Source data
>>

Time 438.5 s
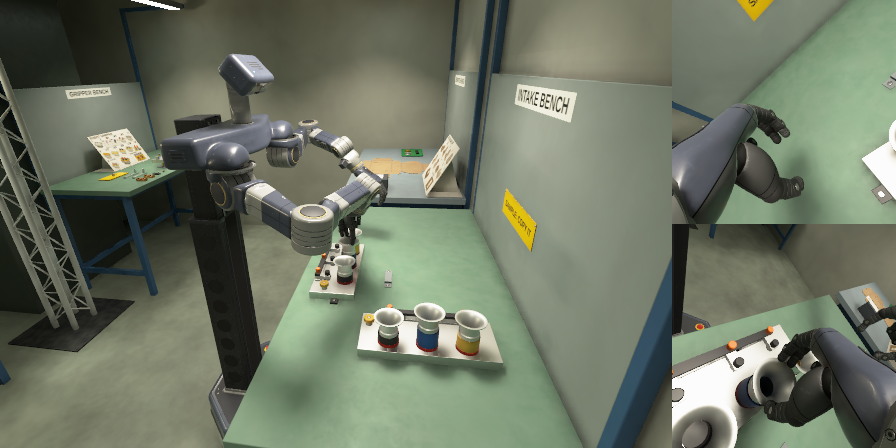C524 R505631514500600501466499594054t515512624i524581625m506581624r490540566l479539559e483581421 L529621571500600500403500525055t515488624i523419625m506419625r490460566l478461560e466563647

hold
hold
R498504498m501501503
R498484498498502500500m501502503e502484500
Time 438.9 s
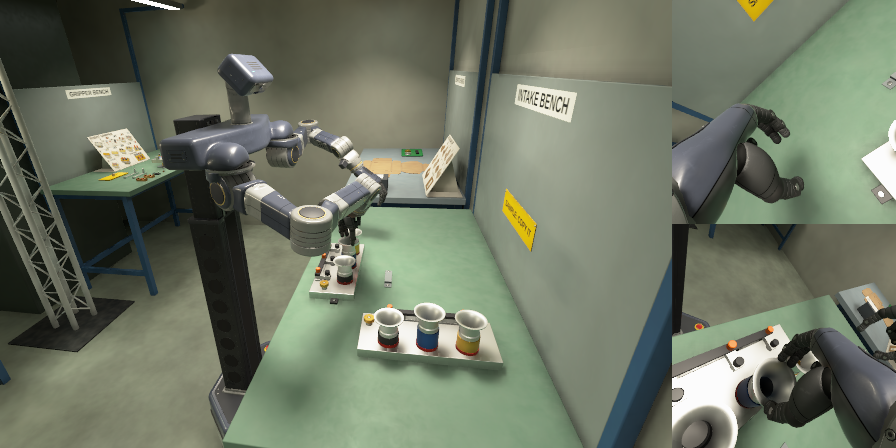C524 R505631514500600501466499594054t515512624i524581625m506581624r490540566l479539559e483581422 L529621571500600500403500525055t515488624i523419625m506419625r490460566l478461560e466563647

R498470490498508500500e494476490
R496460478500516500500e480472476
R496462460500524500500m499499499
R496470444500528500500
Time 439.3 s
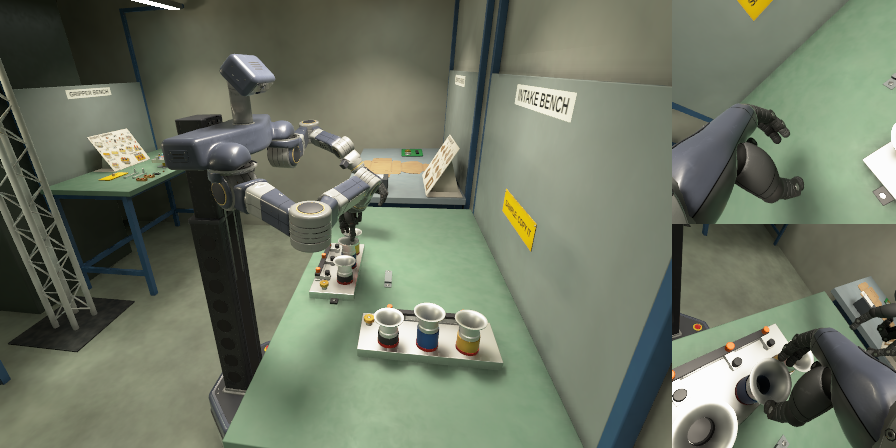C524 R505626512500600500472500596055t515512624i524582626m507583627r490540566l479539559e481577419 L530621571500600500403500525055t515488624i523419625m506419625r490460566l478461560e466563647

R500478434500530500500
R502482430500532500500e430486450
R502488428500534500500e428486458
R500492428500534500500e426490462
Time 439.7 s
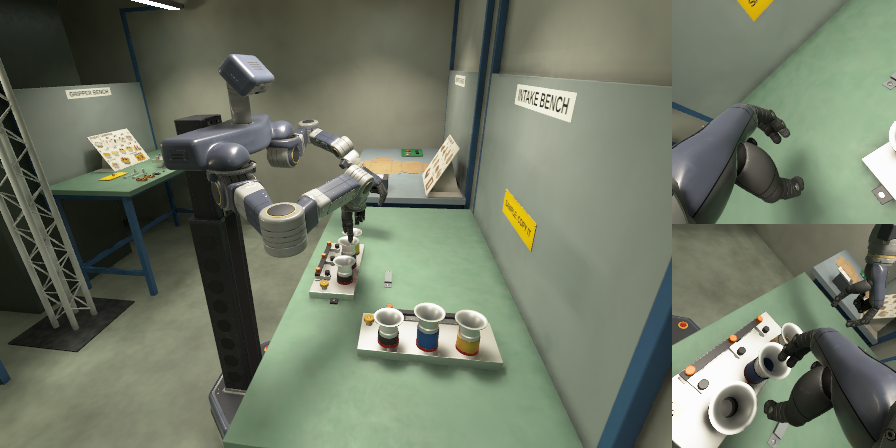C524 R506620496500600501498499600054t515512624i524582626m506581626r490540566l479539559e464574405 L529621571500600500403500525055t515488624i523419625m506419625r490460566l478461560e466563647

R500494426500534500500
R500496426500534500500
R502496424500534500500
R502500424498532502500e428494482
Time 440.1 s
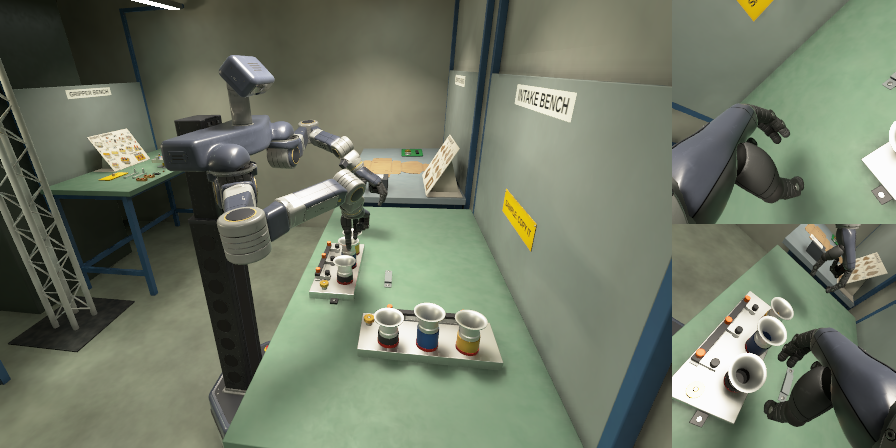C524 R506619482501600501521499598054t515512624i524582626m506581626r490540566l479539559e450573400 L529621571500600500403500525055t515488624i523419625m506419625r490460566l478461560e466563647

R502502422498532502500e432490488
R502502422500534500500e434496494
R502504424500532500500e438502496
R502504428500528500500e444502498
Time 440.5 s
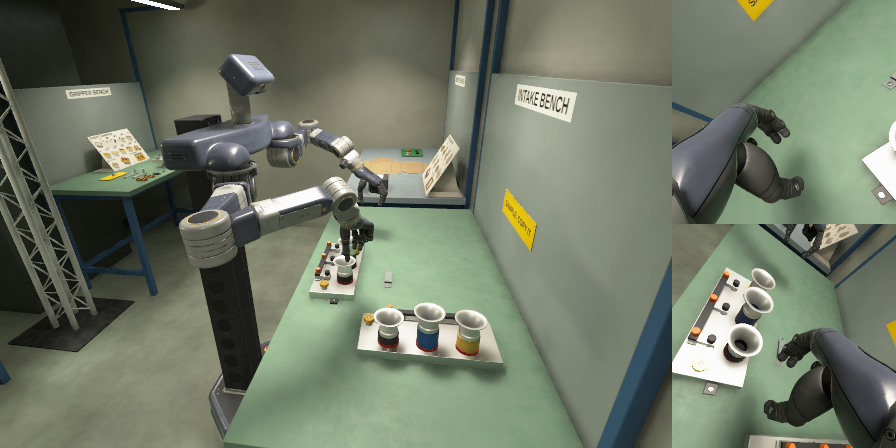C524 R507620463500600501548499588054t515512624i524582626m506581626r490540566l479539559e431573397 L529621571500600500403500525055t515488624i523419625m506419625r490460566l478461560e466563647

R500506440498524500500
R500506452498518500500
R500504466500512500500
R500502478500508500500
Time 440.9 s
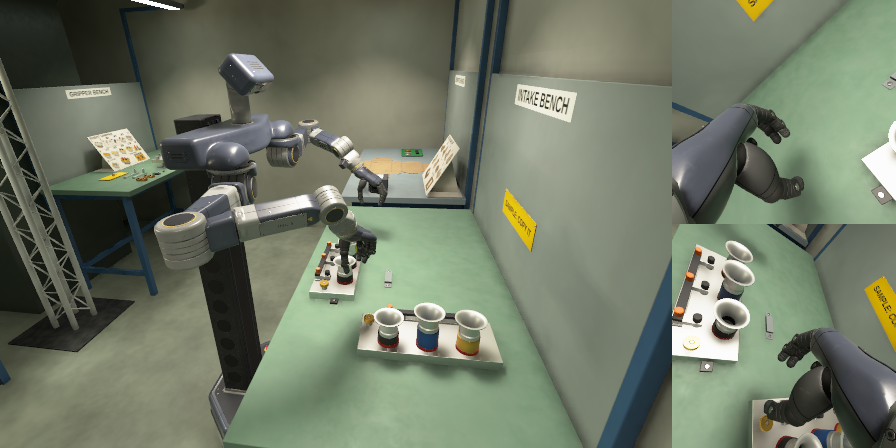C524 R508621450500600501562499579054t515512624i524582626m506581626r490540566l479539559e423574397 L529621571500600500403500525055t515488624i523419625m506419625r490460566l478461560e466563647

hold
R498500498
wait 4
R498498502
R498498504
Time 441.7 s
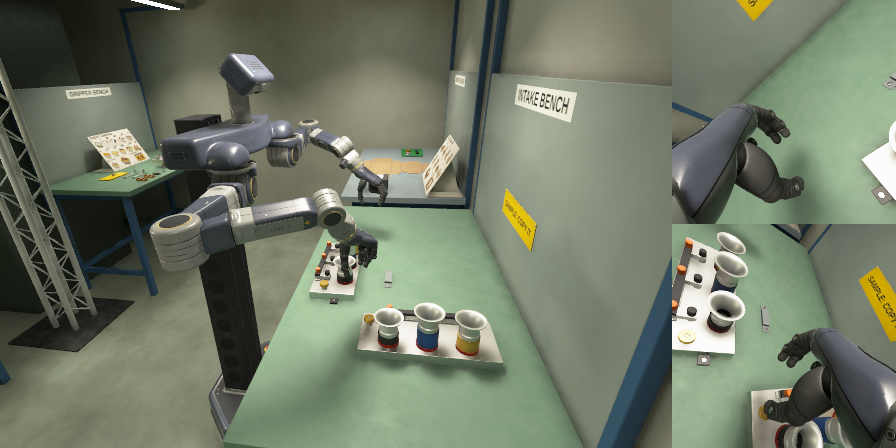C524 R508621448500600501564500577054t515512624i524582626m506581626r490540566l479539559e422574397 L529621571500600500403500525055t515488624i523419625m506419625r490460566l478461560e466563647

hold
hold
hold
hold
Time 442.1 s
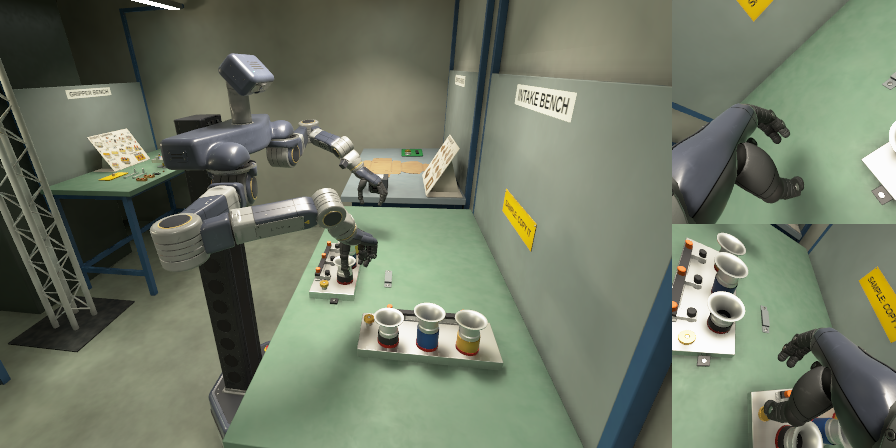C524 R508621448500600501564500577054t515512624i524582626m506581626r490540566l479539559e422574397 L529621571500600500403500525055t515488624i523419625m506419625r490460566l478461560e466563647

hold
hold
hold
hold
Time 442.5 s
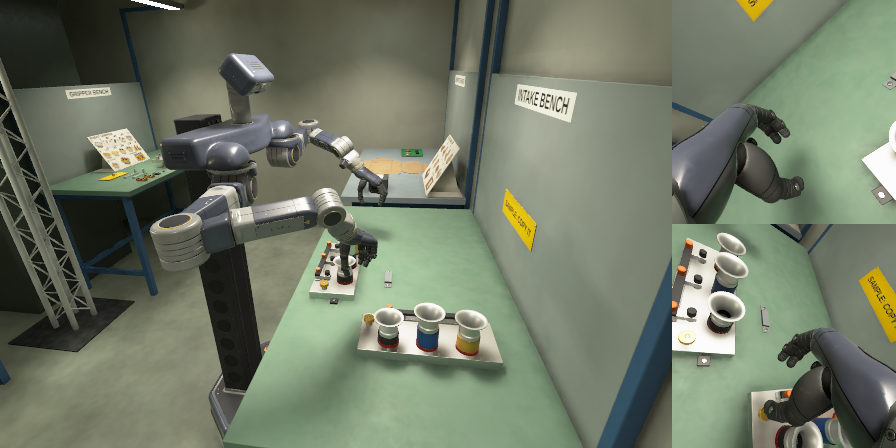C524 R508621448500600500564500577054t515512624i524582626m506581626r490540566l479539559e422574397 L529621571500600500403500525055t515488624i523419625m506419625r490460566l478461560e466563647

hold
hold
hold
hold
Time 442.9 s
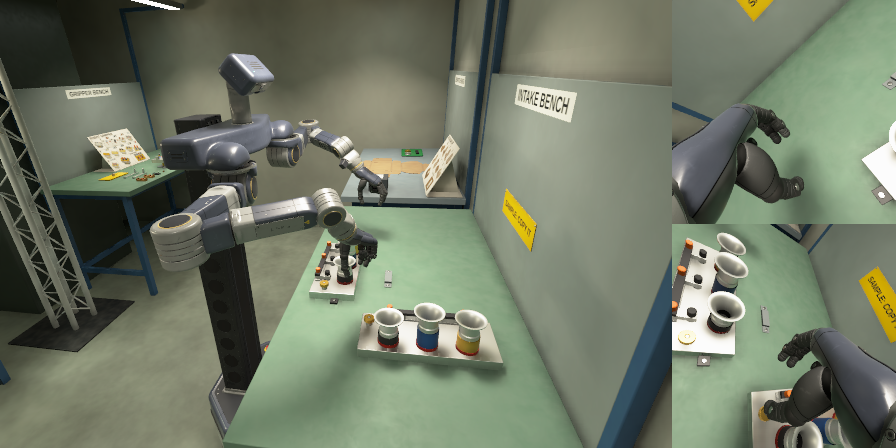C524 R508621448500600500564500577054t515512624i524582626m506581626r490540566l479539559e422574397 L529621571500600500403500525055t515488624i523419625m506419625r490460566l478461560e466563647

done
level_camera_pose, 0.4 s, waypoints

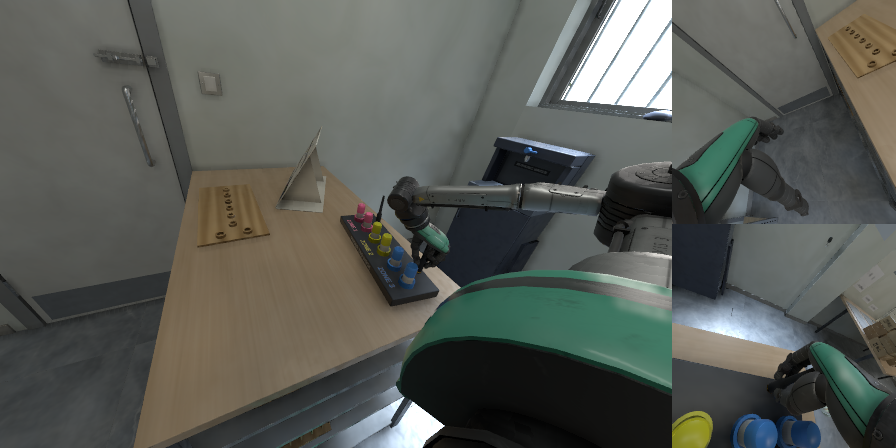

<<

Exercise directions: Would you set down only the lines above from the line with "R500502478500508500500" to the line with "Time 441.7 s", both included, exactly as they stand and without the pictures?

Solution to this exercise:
R500502478500508500500
Time 440.9 s
C524 R508621450500600501562499579054t515512624i524582626m506581626r490540566l479539559e423574397 L529621571500600500403500525055t515488624i523419625m506419625r490460566l478461560e466563647

hold
R498500498
wait 4
R498498502
R498498504
Time 441.7 s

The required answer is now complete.